Birey üzerindeki etkisi
Teknolojiye ve teknolojik ürünlere aşırı hayranlığın veya bağımlılığın birey üzerindeki etkisi çok yönlüdür. Bunlardan birincisi teknolojiye erişim gücüdür. İster maddi ister manevi anlamda teknoloji erişimin ne derecede mümkün olduğu önemli bir olgudur. Örneğin, birey maddi anlamda teknolojiye ulaşmakta bir sıkıntı çekmiyorsa, bir sonraki gelişmiş teknolojinin peşine düşmek isteyecektir. Dolayısıyla, maddi imkan olduğu sürece hayranlığı artmaya da devam edecektir. Bunun tam tersi durumda ise, bireyin maddi durumu yeterli olmamasına karşın, duymuş olduğu hayranlık ve bağımlılık düzeyi arttıkça hem kendi yakın çevresine hem de bağlı olduğu diğer çevrelere karşı olumsuz tutum ve davranışlar içine girebilir. Ne kadar hayran olursa olsun veya ilgili olursa olsun ulaşamadığında bu durum kendisine hep olumsuz bir durum olarak yansıyacaktır. Elbette, teknolojinin geniş yelpazede yarattığı imkanları sınıyoruz, hatta klasik soru olan “İleride makineler insanların yerini mi alacak?” diye soruyoruz; ancak bu imkanlar çok kısa bir sürede elde edildiğinde bireyde ister istemez bir tedirginlik yaratması da muhtemel gibi görünüyor.
Kıyaslama yapılması
Yeni teknolojilerin farklı özelliklerle piyasa sürülmesi, eskiyen teknolojilerin hızla terk edilmesi nedeniyle piyasada oluşan dinamiklerin bireyler üzerinde yarattığı algılar oldukça hissediliyor. Diğer yandan, teknolojilerin kısa zaman içerisinde hızla ucuzlaması, bu teknolojileri sektörde çok miktarda firmanın farklı şekilde ve özelliklerde üretmesi nedeniyle bunların kıyaslanması gittikçe zor bir durum oluyor. Bireyler sahip olduğu teknolojiyi karşılaştırıp daha yetersiz bulduğunda ve daha iyi teknolojiye sahip olmak için çaba göstermeye başladığında, hem maddi hem de manevi olarak her türlü yolu denemeye başlıyorlar.

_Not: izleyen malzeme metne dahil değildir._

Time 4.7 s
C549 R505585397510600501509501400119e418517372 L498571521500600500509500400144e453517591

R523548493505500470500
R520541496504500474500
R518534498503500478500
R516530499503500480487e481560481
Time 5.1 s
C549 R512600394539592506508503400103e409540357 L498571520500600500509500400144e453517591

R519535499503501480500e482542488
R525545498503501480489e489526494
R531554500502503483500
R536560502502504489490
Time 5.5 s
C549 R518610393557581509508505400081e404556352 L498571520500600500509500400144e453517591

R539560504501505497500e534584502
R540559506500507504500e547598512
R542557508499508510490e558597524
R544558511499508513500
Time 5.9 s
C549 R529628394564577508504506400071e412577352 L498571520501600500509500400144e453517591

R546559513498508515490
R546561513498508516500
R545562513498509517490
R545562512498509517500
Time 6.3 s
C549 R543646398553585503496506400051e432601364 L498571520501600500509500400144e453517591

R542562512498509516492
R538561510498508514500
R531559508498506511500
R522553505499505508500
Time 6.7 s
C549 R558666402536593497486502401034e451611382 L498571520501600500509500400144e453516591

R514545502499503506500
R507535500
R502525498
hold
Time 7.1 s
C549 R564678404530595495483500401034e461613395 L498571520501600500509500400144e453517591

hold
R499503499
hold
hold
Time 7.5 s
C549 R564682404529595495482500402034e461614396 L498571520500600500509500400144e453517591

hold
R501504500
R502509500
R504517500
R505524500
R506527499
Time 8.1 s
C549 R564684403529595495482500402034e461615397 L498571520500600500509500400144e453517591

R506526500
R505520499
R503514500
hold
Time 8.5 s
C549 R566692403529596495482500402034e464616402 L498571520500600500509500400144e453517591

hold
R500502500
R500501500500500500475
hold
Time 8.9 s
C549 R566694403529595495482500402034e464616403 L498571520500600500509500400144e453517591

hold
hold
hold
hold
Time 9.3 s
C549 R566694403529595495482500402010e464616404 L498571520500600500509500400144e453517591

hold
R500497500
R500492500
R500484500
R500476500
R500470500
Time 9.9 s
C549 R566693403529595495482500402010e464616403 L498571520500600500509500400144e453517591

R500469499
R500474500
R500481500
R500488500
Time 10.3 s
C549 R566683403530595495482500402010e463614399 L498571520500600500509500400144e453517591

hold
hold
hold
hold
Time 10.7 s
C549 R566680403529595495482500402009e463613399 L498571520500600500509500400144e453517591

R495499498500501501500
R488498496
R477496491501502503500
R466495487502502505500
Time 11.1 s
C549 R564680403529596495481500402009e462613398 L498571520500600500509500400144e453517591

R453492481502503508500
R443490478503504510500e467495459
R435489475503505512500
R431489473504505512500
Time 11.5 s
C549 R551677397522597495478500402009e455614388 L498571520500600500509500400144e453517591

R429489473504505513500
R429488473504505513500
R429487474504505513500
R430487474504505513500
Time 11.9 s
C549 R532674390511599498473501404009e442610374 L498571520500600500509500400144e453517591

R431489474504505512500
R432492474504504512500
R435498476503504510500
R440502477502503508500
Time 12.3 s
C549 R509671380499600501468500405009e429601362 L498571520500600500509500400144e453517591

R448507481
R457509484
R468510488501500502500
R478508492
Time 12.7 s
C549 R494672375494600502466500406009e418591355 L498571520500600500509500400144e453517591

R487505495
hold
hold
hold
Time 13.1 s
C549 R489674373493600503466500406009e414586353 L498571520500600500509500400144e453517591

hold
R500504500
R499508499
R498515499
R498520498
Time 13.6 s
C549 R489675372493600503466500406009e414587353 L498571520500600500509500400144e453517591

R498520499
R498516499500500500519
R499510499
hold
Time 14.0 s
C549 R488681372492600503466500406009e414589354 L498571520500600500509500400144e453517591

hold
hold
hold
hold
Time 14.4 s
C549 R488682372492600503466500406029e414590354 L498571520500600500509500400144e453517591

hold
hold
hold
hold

Zarar verecek türden yaklaşımlar
Bu tartışmalar doğrultusunda teknolofilik bireylerin, teknolojinin sadece olumlu yönlerine odaklanmaları, teknolojisiz bir yaşamı düşünememeleri ve hayatın tüm süreçlerini teknolojiyle birlikte yaşama hevesleri, kendilerini toplumdan daha uzaklaştırıp uzaklaştırmayacağı veya her türlü ihtiyaçlarını teknoloji sayesinde çözebileceği beklentisiyle yalnızlaşmaları kendilerine zarar verecek türden yaklaşımlar olarak değerlendirilebilir. Elbette hepimiz, teknolojinin olumlu yanları sayesinde hayatımızı kolaylaştırmaya çalışıyoruz; ancak olumsuz yanlarına karşı kendimizi kapadıkça, daha korkusuz hareket edecek ve her sorunu teknolojiyle çözme arzusu daha da artıp kronikleşecek ve takıntılı bir durum yaratacaktır.
İhtiyacı karşılayacak düzeyde kullanılması
Pandemi sürecinin her boyutta bireyler üzerinde etkisini tartışmaya devam edeceğiz. Teknoloji bağlamında, etkilerin bireyleri iki uç nokta olan teknofobi veya teknolofiliye yönlendirmeleri elbette istenilen bir durum değil. Uygun olan teknolojinin ihtiyacı karşılayacak düzeyde kullanılması, bireylerin günlük yaşamlarını daha mümkün kılmasına imkan sağlayacaktır.